Three inside Ten

The closest decagon vertex to $E$ is either $D$ or the other vertex from the decagon side. Let $ED=s$ . $$ It's not hard to find that the central angle of a regular decagon is $\frac{2\pi}{10}=\frac{\pi}{5}$ , from where we find the internal angle to be $\pi-\frac{\pi}{5}=\frac{4\pi}{5}=144^{\text{o}}$ . From the symmetry at vertex $A$ we have $2\angle BAE+60^{\text{o}}=144^{\text{o}}$ and so $\angle BAE=42^{\text{o}}$ . The sum of the angles of the pentagon $ABCDE$ is $540^{\text{o}}$ , from which we find $\angle AED=66^{\text{o}}$ . Now let's connect points $A$ and $D$ . Obviously $ABCD$ is a trapezoid with equal legs of a unit length, so it's an isosceles trapezoid.
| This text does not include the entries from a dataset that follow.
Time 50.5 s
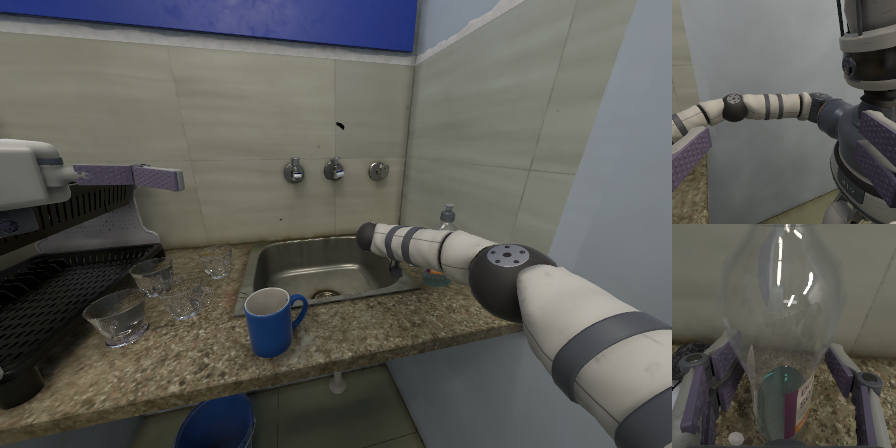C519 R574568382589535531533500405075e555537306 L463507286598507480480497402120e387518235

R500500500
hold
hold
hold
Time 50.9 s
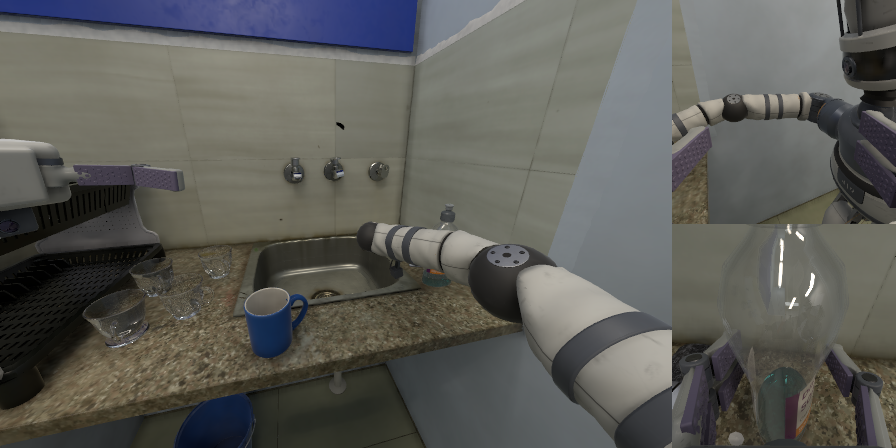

Then $\angle BAD=\angle CDA = 36^{\text{o}}$ . Also $\angle EAD$ is $6^{\text{o}}$ . Drawing heights from $B$ and $C$ to the base $AD$ splits the trapezoid to two congruent right triangles and a rectangle. Then it's easily found that $AD=1+2\text{cos}36^{\text{o}}$ Consider $\triangle ADE$ . The Law of Sines gives: $\frac{AD}{\text{sin}66^{\text{o}}}=\frac{s}{\text{sin}6^{\text{o}}}$ Substituting for $AD$ and rearranging results in: $s=\frac{\text{sin}6^{\text{o}}\left(1+2\text{cos}36^{\text{o}}\right)}{\text{sin}66^{\text{o}}}\approx 0.29955714555539187$ $s<0.5$ so it will be the desired distance. Note that the original drawing gives the intuition that $s=DE$ is indeed the desired length but sometimes this can be misleading. Finally: $\lfloor{10^8s}\rfloor=\fbox{29955714}$